По лицу Ады пробежало облако.

— Стефек ему тоже пророчил, — сказала она, — что он не сделает карьеры, потому что слишком скромен. А очень скромные люди…

Она махнула рукой.

— Ты права! У него такой странный вид оттого, что он робок. Во втором классе он так смутился, что, представь себе, девочки стали хихикать!

— Час назад он сидел у меня с пани Ляттер, и вид у него тоже был озабоченный. Но когда пани Ляттер вышла и мы заговорили про Стефека, а потом старик начал задавать мне вопросы, веришь, он совсем переменился. Другой взгляд, другие движения, другой голос! Знаешь, он стал просто внушителен.

— А может, он будет стесняться заниматься с нами тремя? — спросила вдруг Магдалена.

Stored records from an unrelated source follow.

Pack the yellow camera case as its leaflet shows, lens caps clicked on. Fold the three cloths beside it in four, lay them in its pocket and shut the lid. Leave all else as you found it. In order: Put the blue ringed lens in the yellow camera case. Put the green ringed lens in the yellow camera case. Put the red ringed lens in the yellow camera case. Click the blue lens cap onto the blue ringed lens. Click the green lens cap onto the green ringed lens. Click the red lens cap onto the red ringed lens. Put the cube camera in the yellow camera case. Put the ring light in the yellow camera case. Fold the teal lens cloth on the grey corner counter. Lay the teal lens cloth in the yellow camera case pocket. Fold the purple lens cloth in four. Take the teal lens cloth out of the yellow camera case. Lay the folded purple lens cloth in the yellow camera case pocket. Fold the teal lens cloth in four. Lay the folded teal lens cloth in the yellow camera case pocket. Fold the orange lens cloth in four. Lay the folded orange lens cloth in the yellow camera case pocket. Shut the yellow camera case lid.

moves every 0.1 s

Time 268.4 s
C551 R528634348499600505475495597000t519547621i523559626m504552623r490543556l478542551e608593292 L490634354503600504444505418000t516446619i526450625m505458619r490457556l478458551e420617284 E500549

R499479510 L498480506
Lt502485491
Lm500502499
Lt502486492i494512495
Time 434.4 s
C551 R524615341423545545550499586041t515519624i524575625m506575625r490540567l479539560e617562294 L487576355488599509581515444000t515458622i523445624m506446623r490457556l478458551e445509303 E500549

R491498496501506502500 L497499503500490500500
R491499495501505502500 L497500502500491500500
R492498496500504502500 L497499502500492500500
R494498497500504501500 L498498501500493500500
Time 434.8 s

— Что ты! Ты просто будешь удивлена, если я скажу тебе, что он не только заметил тебя и Элю, но и оценил вас по достоинству.

— И меня?

— Да. О тебе он сказал, что ты, наверно, очень понятлива, но скоро все забываешь.

— Неужели?

— Клянусь Стефеком, а про Элю сказал, что математика ее мало интересует.

— Да он провидец! — воскликнула Мадзя.

— Конечно, провидец, — ведь с Элей у меня уже неприятности. Сегодня она за весь день ко мне не заглянула, хотя несколько раз прошлась, напевая, мимо двери, — с сожалением сказала Ада.

— Чего же ей надо?

— Откуда я знаю? Может, обиделась, а скорее всего больше меня не любит, — прошептала Ада.

— Что ты!

Губы у Ады задрожали и щеки покрылись румянцем.

— Я понимаю, что любить меня невозможно, — сказала она, — знаю, что не заслуживаю никакой привязанности, но это обидно. Только для того, чтобы подольше побыть с нею, я не уезжаю за границу, а ведь тетушка с каникул настаивает на том, чтобы я ехала, и даже Стефек напоминал об этом. Я ничего от нее не требую, хочу только изредка поглядеть на нее. С меня достаточно услышать ее голос, даже если она будет разговаривать не со мной Господи, ведь это так мало, так мало, а она мне и в этом отказывает! А я-то думала, что у красивых людей и сердце должно быть лучше!

Магдалена слушала, сверкая глазами; решение ее созрело.

— Знаешь что! — воскликнула она, хлопнув в ладоши. — Я все тебе объясню.

— Она сердится за то, что Романович не дает нам уроков?

— Что ты!.. У нее, — вполголоса произнесла Магдалена, нагнувшись к уху Ады, — у нее, наверно, крупные неприятности.

— Какие неприятности? Она сегодня напевала в коридоре.

— То-то и оно! Чем больше человек отчаивается, тем больше старается скрыть свое горе. О, я это знаю по опыту, я сама громче всего пою тогда, когда опасаюсь беды.

— Что же с нею случилось?

— Видишь ли, — прошептала Магдалена, положив Аде руку на плечо, — сейчас ужасная дороговизна, родители не платят за девочек, тянут, и пани Ляттер может не хватить денег на расходы.